Kim JY, Lim DM, Moon CI, Jo KJ, Lee SK, Baik HW, Lee KH, Lee KW, Park KY, Kim BJ - J. Korean Med. Sci. (2010)

Bottom Line: After pretreatment of Ex-4, GLP-1 receptor agonist, flow cytometric analysis shows 41.7% reduction of β-cell apoptosis.Also, Ex-4 treatment decreased GSK3β activation, JNK phosphorylation and caspase-9, -3 activation and recovered the expression of insulin2 mRNA in β-cell lines and secretion of insulin in human islet.These results suggest that Ex-4 may protect β-cell apoptosis by blocking the JNK and GSK3β mediated apoptotic pathway.

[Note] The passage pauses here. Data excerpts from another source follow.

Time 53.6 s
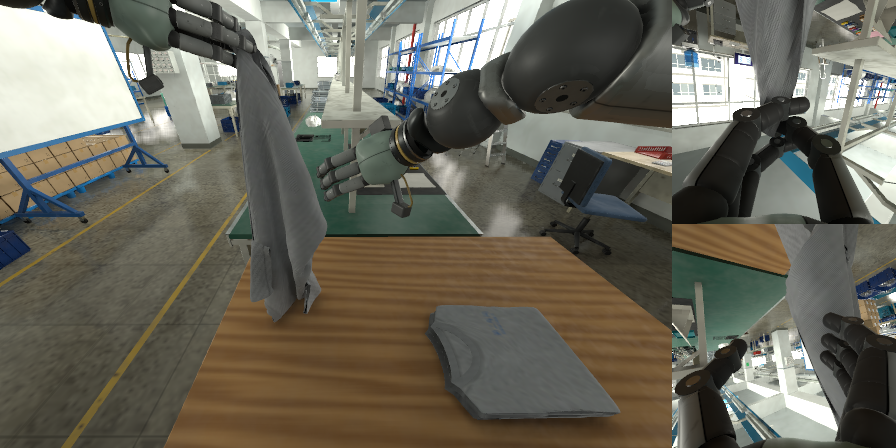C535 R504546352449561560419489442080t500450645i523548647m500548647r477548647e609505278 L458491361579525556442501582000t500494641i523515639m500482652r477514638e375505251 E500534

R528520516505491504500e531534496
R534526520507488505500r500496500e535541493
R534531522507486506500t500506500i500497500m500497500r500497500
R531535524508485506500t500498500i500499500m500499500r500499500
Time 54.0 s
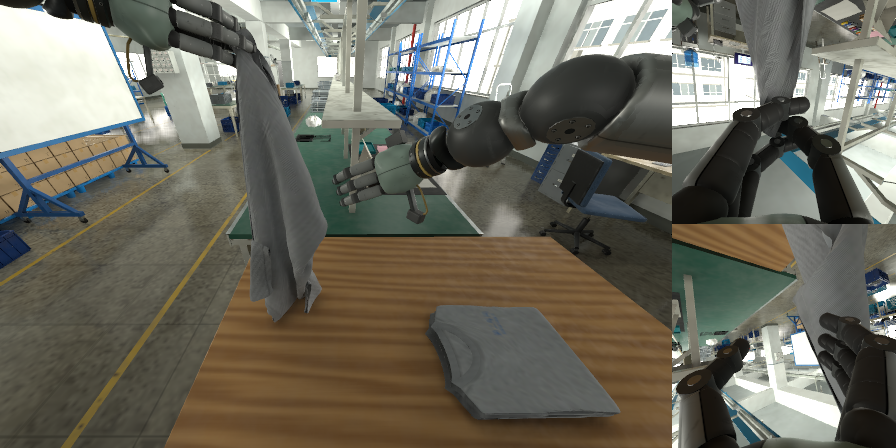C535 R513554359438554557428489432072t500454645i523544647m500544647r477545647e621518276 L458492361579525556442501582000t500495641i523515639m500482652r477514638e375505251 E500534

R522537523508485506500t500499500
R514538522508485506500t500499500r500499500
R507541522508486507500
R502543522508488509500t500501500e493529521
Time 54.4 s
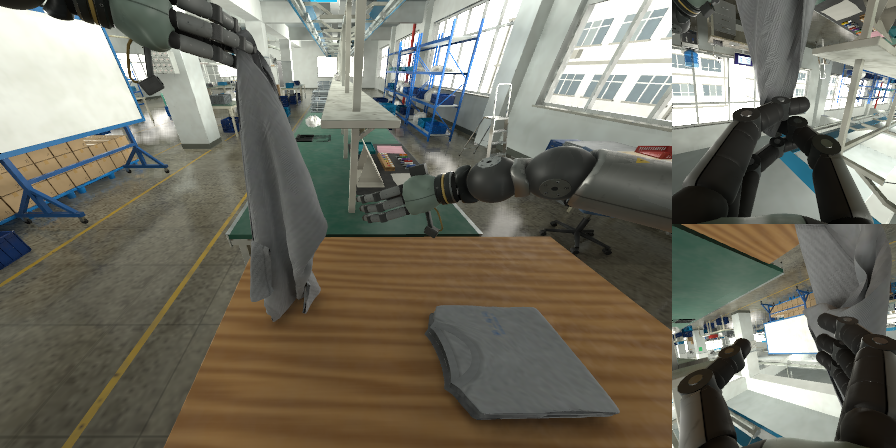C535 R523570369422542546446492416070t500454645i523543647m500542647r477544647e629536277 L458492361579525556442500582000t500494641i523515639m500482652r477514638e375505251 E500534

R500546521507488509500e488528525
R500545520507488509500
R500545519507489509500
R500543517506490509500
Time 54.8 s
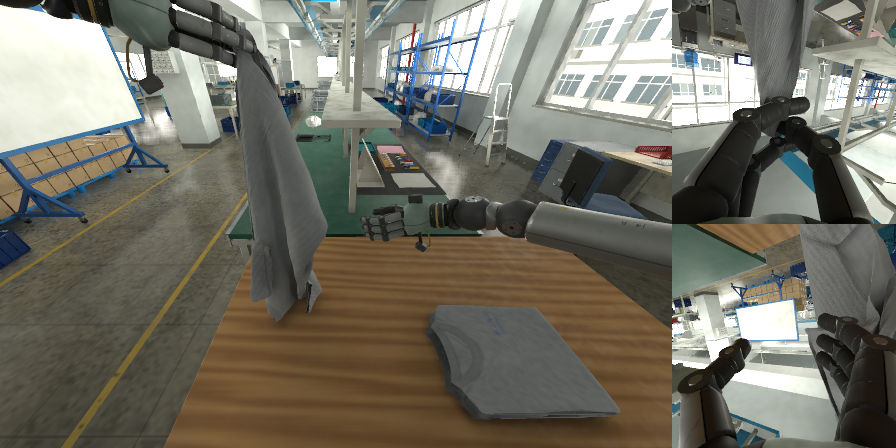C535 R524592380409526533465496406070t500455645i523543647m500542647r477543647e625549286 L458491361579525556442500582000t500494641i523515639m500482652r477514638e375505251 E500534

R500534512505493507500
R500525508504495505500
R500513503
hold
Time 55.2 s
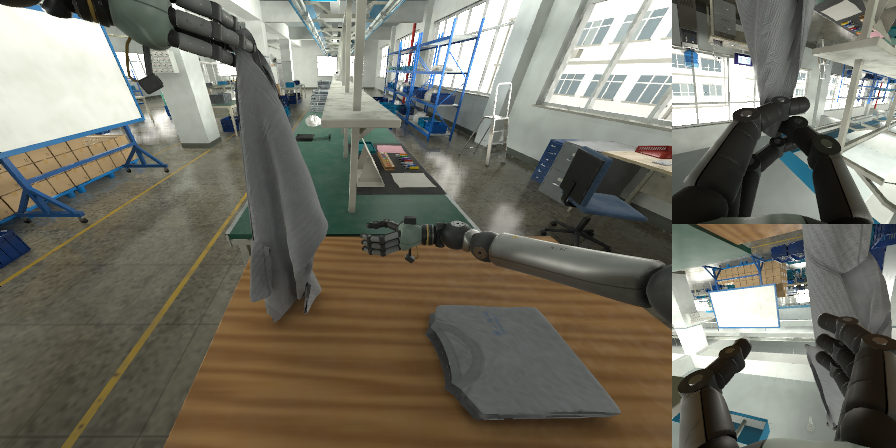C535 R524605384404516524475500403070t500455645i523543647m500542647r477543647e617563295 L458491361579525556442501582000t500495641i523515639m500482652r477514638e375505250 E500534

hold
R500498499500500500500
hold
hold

View Article: PubMed Central - PubMed

Affiliation: Division of Endocrinology and Metabolism, Department of Internal Medicine, Konyang University School of Medicine, Daejeon, Korea.

ABSTRACT
Oxidative stress induced by chronic hyperglycemia in type 2 diabetes plays a crucial role in progressive loss of β-cell mass through β-cell apoptosis. Glucagon like peptide-1 (GLP-1) has effects on preservation of β-cell mass and its insulin secretory function. GLP-1 possibly increases islet cell mass through stimulated proliferation from β-cell and differentiation to β-cell from progenitor cells. Also, it probably has an antiapoptotic effect on β-cell, but detailed mechanisms are not proven. Therefore, we examined the protective mechanism of GLP-1 in β-cell after induction of oxidative stress. The cell apoptosis decreased to ~50% when cells were treated with 100 µM H(2)O(2) for up to 2 hr. After pretreatment of Ex-4, GLP-1 receptor agonist, flow cytometric analysis shows 41.7% reduction of β-cell apoptosis. This data suggested that pretreatment of Ex-4 protect from oxidative stress-induced apoptosis. Also, Ex-4 treatment decreased GSK3β activation, JNK phosphorylation and caspase-9, -3 activation and recovered the expression of insulin2 mRNA in β-cell lines and secretion of insulin in human islet. These results suggest that Ex-4 may protect β-cell apoptosis by blocking the JNK and GSK3β mediated apoptotic pathway.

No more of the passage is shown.